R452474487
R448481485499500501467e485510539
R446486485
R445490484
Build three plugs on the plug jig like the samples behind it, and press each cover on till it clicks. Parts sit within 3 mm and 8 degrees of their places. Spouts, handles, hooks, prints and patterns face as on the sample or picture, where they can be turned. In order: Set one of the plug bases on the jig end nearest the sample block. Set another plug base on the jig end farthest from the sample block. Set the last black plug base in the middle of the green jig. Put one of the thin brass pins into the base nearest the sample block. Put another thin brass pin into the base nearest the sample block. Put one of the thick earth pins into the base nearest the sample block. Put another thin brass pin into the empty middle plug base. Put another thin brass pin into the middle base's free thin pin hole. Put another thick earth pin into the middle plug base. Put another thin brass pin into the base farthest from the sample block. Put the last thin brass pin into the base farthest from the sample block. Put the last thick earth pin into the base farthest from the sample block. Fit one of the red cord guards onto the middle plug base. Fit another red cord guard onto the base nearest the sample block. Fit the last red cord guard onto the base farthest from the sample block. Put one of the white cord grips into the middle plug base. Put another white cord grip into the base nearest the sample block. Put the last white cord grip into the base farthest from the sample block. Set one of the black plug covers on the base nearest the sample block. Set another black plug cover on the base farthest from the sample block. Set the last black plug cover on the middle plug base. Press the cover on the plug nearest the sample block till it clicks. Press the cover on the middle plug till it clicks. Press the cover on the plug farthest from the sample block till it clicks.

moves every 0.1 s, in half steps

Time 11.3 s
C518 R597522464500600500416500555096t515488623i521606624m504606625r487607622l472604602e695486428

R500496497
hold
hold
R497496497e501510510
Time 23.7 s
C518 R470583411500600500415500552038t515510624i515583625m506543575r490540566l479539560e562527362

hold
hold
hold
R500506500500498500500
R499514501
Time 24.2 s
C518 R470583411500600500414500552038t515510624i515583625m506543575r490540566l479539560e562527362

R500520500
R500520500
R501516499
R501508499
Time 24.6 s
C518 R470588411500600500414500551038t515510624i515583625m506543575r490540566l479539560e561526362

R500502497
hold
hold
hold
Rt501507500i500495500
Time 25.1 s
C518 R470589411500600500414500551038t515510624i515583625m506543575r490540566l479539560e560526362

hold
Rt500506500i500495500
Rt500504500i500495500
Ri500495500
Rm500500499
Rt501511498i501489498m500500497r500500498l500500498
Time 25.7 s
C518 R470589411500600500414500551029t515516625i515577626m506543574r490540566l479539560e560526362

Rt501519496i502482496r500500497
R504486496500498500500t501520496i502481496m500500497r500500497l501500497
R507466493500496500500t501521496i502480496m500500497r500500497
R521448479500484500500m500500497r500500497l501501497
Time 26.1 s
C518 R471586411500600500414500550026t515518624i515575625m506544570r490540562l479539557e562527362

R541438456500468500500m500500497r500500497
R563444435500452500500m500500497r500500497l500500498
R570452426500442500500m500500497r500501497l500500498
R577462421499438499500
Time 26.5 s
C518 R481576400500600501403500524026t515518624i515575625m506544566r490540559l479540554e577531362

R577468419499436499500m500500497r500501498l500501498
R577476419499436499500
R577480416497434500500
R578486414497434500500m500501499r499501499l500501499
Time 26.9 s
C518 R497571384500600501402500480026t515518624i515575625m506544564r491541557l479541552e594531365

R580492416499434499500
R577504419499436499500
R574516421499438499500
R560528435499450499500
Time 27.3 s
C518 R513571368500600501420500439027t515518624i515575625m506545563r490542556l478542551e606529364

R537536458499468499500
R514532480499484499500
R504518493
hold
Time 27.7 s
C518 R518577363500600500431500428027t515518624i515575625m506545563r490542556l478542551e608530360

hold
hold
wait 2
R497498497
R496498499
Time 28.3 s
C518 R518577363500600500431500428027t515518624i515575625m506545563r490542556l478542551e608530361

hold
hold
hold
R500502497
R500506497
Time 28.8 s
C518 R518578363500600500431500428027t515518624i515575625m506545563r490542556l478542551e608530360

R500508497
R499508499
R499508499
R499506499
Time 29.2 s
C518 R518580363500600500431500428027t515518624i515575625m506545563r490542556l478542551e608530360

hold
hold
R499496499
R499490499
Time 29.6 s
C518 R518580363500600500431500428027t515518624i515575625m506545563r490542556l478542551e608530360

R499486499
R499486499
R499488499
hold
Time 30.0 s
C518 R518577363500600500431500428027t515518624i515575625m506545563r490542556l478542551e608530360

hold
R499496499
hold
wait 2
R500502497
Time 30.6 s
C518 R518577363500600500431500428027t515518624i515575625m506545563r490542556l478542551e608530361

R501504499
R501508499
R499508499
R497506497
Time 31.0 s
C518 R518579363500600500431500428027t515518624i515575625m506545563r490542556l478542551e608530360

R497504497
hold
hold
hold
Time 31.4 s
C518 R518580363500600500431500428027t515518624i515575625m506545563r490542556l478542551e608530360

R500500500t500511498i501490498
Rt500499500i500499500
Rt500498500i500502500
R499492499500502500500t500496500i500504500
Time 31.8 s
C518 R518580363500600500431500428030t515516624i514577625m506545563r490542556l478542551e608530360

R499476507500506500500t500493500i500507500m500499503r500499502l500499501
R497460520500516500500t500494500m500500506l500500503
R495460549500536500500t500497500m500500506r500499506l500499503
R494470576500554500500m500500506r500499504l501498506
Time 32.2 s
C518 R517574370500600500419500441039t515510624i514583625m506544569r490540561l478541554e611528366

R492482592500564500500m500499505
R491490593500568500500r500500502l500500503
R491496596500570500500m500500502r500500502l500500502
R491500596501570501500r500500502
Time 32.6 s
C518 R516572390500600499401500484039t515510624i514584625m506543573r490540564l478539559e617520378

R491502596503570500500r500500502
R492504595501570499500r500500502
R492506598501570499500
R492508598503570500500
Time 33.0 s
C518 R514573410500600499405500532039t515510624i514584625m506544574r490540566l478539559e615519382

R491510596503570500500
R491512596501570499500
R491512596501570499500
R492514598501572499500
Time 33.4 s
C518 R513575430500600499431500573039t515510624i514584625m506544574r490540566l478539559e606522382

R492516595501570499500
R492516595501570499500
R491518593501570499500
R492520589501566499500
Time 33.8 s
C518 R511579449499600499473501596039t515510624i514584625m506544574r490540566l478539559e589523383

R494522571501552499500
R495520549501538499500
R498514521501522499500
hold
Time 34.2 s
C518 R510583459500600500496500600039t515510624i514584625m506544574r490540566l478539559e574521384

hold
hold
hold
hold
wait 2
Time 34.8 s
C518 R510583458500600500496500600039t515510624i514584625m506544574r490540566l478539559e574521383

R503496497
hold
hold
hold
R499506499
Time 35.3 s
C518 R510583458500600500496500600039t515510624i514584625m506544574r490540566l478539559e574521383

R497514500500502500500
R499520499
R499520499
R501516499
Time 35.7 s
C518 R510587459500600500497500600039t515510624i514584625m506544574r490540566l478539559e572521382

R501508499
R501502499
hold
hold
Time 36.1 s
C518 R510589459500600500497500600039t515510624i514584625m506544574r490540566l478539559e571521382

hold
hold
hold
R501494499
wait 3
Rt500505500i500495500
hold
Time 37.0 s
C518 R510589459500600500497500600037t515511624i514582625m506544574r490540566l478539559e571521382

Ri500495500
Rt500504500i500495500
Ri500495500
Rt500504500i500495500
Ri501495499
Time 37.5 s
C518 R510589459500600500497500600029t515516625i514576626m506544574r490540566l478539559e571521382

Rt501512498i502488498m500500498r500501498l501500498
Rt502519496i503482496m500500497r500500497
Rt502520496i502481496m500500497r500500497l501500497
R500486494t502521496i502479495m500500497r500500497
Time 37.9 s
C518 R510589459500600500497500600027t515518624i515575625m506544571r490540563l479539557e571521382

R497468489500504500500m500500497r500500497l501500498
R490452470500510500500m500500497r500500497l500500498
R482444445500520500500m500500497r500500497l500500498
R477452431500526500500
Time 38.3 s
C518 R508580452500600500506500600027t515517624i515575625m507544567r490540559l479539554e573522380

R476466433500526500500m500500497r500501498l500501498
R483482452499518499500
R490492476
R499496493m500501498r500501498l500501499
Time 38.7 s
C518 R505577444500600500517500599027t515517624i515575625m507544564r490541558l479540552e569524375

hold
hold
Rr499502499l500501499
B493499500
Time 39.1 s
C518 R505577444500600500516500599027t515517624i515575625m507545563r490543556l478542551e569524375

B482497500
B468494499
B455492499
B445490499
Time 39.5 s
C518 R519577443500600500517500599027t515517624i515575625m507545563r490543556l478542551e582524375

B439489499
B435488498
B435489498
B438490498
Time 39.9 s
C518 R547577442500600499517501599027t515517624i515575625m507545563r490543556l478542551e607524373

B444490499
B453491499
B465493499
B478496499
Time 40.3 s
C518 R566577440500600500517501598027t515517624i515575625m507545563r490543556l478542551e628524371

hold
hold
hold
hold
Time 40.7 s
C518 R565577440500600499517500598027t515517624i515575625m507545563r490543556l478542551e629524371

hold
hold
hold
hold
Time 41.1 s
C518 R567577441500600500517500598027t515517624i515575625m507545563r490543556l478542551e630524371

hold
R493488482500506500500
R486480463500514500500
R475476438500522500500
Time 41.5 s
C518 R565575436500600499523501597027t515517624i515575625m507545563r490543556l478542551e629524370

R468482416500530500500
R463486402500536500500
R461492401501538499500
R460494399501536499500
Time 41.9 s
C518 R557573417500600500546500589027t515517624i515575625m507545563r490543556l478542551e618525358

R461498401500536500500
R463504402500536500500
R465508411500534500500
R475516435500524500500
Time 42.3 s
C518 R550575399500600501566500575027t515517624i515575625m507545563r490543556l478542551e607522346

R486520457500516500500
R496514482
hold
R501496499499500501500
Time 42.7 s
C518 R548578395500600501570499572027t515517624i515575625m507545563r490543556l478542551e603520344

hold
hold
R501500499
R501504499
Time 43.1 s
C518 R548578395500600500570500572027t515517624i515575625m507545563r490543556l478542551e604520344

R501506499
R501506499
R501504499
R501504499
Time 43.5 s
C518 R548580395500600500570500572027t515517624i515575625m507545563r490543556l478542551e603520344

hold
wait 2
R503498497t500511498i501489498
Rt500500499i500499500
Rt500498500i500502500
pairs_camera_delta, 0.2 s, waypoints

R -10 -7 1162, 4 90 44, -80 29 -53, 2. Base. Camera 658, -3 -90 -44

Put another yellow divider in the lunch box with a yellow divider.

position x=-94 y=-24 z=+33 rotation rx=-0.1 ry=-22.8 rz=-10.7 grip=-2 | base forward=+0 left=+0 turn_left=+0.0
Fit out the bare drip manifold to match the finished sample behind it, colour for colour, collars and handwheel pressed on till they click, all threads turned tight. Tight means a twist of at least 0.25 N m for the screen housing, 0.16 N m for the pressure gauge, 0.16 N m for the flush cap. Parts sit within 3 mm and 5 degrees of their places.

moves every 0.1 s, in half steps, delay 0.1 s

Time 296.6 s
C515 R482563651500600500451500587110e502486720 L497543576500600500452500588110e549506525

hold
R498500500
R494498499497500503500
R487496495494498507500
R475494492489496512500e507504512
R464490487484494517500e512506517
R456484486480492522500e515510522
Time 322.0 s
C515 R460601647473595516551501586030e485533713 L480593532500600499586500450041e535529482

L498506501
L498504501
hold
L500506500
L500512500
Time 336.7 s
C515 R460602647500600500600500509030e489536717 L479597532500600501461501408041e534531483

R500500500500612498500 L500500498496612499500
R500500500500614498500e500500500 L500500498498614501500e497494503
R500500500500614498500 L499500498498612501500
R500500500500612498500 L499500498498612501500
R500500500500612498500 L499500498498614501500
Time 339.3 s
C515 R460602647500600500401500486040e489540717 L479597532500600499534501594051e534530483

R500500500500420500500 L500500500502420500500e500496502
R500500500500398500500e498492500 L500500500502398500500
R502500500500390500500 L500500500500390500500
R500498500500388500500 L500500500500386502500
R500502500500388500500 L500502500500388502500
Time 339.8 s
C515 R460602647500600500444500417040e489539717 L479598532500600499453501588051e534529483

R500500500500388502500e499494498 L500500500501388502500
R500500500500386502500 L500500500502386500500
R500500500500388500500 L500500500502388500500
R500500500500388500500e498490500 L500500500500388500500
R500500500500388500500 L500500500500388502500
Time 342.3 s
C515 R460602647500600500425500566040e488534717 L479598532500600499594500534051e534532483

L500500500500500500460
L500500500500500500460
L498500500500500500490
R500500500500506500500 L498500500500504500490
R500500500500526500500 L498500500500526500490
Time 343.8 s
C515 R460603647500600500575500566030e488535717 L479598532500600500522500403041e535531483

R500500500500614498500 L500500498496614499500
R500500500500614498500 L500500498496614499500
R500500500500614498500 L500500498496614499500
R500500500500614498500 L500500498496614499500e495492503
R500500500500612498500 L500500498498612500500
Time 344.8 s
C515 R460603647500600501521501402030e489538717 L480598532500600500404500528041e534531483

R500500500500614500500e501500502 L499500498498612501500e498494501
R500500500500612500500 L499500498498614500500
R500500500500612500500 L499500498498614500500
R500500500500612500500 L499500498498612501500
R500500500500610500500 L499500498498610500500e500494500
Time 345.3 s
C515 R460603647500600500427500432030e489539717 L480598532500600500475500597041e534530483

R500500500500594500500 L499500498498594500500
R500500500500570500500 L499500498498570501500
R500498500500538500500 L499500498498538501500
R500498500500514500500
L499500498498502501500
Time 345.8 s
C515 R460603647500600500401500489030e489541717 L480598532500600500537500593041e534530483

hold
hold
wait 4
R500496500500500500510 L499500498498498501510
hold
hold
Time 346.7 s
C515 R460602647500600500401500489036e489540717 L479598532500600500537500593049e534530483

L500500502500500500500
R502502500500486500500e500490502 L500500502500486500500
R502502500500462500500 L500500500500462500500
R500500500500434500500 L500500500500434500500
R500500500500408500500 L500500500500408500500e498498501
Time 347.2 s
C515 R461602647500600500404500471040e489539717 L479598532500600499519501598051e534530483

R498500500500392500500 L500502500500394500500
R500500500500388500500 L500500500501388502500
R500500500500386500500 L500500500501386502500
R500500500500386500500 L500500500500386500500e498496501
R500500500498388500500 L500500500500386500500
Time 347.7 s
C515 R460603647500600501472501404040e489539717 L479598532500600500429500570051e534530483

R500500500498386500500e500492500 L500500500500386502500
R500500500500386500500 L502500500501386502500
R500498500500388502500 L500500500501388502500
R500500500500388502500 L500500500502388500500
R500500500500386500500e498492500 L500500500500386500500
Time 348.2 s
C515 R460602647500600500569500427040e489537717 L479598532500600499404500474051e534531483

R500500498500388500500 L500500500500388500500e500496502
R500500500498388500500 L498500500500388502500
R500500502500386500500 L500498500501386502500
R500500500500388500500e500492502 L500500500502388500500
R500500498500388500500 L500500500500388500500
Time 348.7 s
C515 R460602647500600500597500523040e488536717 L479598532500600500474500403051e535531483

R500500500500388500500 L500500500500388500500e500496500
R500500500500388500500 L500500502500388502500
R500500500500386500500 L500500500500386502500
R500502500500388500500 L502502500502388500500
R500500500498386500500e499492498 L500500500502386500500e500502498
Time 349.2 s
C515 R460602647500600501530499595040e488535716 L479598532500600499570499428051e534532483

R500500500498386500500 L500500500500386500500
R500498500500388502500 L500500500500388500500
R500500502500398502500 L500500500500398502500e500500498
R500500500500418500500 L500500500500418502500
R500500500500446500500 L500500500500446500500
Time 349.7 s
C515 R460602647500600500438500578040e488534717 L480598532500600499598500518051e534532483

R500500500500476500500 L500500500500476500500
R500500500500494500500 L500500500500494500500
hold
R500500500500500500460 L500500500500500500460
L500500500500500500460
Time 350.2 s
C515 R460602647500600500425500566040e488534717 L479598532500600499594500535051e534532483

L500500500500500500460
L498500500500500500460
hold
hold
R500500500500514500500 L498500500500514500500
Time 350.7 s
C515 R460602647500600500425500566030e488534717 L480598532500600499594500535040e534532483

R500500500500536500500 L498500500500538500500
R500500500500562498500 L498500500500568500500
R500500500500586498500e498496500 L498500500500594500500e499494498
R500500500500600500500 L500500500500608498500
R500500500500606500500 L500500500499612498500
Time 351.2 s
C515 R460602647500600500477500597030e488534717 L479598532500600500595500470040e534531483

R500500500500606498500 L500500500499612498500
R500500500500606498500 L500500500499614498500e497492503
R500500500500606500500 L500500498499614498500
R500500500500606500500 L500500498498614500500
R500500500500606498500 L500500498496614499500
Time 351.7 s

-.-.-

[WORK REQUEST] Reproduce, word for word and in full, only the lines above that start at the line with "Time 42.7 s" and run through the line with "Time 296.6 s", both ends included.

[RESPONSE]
Time 42.7 s
C518 R548578395500600501570499572027t515517624i515575625m507545563r490543556l478542551e603520344

hold
hold
R501500499
R501504499
Time 43.1 s
C518 R548578395500600500570500572027t515517624i515575625m507545563r490543556l478542551e604520344

R501506499
R501506499
R501504499
R501504499
Time 43.5 s
C518 R548580395500600500570500572027t515517624i515575625m507545563r490543556l478542551e603520344

hold
wait 2
R503498497t500511498i501489498
Rt500500499i500499500
Rt500498500i500502500
pairs_camera_delta, 0.2 s, waypoints

R -10 -7 1162, 4 90 44, -80 29 -53, 2. Base. Camera 658, -3 -90 -44

Put another yellow divider in the lunch box with a yellow divider.

position x=-94 y=-24 z=+33 rotation rx=-0.1 ry=-22.8 rz=-10.7 grip=-2 | base forward=+0 left=+0 turn_left=+0.0
Fit out the bare drip manifold to match the finished sample behind it, colour for colour, collars and handwheel pressed on till they click, all threads turned tight. Tight means a twist of at least 0.25 N m for the screen housing, 0.16 N m for the pressure gauge, 0.16 N m for the flush cap. Parts sit within 3 mm and 5 degrees of their places.

moves every 0.1 s, in half steps, delay 0.1 s

Time 296.6 s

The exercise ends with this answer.